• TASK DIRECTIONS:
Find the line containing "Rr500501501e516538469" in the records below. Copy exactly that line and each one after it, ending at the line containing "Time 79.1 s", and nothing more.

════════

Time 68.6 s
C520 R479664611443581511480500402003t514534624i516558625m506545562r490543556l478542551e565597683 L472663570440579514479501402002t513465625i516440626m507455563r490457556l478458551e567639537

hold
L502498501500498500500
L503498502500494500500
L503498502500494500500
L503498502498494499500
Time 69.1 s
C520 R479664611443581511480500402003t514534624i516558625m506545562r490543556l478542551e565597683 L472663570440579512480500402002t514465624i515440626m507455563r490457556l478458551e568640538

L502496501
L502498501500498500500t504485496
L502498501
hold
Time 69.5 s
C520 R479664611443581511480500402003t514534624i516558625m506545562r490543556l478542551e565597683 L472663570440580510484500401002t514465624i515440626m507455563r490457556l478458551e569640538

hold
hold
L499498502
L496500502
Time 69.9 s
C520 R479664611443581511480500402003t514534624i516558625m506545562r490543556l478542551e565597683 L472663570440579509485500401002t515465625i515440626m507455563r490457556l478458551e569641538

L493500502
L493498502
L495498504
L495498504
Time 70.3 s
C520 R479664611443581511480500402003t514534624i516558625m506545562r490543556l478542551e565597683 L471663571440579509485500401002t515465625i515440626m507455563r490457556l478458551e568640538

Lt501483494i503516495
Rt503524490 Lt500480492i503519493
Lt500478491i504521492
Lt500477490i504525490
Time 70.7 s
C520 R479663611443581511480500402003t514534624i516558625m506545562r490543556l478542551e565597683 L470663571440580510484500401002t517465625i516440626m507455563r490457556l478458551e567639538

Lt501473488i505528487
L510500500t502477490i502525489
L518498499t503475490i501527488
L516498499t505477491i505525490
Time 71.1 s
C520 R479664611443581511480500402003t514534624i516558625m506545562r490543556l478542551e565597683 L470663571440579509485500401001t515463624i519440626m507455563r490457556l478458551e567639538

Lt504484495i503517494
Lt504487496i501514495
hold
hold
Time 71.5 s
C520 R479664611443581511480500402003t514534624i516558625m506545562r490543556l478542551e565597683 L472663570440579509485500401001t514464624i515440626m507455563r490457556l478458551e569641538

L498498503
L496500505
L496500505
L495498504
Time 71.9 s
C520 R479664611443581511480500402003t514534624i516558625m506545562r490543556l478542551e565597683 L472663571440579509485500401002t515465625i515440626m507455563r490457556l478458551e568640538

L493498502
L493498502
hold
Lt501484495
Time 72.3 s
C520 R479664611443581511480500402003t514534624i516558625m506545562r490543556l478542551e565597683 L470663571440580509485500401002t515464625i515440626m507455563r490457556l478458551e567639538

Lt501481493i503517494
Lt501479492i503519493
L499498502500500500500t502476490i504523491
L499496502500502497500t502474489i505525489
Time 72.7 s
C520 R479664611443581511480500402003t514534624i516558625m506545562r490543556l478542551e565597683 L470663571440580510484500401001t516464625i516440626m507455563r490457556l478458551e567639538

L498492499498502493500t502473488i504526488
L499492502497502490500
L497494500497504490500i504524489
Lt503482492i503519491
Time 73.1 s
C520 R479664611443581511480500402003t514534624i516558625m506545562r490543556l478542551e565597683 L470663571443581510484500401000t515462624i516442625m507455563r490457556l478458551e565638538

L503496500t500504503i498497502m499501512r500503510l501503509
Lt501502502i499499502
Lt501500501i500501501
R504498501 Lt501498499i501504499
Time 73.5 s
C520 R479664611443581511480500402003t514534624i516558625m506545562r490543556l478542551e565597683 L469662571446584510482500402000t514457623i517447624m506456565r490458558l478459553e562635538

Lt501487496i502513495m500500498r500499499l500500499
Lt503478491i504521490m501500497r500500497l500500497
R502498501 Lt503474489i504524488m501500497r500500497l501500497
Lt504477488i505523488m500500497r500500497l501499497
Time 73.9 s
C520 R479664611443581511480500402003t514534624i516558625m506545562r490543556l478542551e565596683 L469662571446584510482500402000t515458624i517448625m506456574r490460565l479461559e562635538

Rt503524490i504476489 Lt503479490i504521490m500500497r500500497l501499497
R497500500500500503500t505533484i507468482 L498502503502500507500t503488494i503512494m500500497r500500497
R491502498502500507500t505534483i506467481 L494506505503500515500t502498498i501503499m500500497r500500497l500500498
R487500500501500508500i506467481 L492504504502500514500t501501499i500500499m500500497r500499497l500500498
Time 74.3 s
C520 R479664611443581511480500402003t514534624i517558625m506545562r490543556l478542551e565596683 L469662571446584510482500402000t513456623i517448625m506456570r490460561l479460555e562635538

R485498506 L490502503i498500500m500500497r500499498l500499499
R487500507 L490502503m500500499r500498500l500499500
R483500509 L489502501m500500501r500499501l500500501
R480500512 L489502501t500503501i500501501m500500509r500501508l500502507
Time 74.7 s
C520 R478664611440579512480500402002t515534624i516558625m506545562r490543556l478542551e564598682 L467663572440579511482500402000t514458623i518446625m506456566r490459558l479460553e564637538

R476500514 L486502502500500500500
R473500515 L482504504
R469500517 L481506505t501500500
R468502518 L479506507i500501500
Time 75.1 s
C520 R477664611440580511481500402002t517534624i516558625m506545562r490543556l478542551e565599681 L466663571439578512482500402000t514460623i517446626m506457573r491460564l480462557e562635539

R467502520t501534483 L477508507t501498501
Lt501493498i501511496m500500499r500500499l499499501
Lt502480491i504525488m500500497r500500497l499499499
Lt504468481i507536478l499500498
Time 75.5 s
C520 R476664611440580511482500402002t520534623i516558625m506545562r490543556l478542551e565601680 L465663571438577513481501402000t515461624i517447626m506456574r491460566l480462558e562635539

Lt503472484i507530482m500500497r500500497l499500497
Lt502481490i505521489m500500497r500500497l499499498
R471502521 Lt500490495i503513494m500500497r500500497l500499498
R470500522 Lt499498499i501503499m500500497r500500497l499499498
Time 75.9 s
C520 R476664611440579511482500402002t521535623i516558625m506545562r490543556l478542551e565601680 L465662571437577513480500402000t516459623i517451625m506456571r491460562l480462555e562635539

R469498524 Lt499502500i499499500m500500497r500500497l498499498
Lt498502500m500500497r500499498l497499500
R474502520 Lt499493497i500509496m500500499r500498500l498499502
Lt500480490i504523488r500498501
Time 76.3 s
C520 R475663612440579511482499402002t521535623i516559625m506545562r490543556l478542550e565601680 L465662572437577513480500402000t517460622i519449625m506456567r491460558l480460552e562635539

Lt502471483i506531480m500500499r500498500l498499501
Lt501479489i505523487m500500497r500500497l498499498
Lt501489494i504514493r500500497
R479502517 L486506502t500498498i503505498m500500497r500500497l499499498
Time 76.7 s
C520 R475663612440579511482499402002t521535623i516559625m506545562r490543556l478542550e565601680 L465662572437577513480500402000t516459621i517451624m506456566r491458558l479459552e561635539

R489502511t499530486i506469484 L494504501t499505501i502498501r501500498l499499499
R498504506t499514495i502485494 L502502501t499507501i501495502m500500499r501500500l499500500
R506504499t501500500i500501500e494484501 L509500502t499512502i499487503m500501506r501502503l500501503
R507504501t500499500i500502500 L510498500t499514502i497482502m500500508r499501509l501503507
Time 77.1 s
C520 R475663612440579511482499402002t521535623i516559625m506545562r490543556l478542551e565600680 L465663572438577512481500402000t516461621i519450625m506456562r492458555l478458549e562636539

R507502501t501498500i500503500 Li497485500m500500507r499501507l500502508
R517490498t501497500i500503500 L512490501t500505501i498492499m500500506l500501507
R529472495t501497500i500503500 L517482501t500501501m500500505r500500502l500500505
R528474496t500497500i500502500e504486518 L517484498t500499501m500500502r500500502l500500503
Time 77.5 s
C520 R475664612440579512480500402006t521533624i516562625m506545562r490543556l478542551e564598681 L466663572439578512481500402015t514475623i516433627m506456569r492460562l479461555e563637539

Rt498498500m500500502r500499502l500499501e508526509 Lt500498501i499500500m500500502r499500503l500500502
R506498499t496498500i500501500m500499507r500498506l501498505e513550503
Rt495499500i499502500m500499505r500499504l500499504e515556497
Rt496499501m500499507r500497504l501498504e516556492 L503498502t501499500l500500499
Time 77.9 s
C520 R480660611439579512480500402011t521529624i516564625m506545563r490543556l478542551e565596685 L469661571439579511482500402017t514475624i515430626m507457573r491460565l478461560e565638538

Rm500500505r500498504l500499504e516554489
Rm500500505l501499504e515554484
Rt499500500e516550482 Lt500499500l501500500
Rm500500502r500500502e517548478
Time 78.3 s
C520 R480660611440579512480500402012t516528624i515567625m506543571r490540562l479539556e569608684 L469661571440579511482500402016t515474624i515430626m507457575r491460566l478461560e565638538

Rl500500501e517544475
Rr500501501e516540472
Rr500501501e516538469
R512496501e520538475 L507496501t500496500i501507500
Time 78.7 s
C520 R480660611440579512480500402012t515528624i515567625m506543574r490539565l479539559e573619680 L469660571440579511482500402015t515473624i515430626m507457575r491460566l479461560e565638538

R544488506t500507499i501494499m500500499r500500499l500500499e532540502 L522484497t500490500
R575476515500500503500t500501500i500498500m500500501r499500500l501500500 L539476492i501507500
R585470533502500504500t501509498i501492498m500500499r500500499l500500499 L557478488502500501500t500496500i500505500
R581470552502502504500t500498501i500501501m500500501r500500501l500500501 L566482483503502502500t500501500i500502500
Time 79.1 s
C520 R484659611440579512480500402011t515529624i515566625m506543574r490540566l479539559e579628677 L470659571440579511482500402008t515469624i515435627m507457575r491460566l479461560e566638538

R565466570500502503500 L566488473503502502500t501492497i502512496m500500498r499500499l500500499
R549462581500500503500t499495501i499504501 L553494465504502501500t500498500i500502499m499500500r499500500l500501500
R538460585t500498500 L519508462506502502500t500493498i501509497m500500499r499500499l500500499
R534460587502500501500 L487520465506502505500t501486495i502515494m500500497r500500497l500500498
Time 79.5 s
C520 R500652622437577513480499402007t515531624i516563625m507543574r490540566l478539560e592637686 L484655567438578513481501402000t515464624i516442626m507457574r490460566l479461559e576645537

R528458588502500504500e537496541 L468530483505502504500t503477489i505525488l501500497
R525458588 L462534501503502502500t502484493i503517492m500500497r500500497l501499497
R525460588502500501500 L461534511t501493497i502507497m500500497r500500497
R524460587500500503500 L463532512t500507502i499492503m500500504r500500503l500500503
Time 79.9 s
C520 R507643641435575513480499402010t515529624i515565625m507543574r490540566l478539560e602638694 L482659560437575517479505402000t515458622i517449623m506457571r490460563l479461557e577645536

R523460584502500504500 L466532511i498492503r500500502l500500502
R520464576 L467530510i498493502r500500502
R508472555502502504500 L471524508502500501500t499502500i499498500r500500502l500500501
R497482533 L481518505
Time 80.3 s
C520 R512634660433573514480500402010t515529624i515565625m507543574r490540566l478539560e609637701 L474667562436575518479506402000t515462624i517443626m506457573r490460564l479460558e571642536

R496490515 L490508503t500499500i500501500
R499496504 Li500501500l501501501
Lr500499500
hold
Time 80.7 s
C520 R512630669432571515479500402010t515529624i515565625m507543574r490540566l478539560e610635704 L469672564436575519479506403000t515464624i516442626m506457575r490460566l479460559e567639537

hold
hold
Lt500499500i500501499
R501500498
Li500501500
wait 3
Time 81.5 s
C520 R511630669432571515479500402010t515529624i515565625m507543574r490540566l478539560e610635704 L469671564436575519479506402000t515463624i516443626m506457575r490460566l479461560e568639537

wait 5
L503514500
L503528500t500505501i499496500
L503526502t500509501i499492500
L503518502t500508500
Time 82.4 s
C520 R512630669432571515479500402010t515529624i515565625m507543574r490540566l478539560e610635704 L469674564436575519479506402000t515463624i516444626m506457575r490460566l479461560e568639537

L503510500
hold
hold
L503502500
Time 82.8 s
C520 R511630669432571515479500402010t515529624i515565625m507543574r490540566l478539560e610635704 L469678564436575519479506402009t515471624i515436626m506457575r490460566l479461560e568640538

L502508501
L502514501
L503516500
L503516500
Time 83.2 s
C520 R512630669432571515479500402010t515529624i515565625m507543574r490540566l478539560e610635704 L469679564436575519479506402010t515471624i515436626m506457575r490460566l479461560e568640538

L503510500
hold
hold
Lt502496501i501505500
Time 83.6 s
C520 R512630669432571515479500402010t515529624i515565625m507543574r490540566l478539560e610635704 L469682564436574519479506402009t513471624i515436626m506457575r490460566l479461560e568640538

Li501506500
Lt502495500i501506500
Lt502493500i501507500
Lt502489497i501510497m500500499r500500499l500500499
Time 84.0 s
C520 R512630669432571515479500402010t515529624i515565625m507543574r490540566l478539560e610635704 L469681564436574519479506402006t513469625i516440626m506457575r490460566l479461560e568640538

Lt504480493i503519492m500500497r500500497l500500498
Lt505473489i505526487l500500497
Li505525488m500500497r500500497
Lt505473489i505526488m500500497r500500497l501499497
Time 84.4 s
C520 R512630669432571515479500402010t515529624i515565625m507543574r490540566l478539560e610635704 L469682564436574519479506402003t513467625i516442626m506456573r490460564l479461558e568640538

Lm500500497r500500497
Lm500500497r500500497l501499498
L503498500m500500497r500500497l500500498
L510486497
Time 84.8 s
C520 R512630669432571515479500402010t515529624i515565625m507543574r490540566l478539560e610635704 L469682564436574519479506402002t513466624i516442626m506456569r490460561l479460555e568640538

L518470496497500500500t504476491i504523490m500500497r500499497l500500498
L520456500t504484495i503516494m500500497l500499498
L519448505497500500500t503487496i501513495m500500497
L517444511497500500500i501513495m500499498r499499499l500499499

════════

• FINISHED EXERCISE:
Rr500501501e516538469
R512496501e520538475 L507496501t500496500i501507500
Time 78.7 s
C520 R480660611440579512480500402012t515528624i515567625m506543574r490539565l479539559e573619680 L469660571440579511482500402015t515473624i515430626m507457575r491460566l479461560e565638538

R544488506t500507499i501494499m500500499r500500499l500500499e532540502 L522484497t500490500
R575476515500500503500t500501500i500498500m500500501r499500500l501500500 L539476492i501507500
R585470533502500504500t501509498i501492498m500500499r500500499l500500499 L557478488502500501500t500496500i500505500
R581470552502502504500t500498501i500501501m500500501r500500501l500500501 L566482483503502502500t500501500i500502500
Time 79.1 s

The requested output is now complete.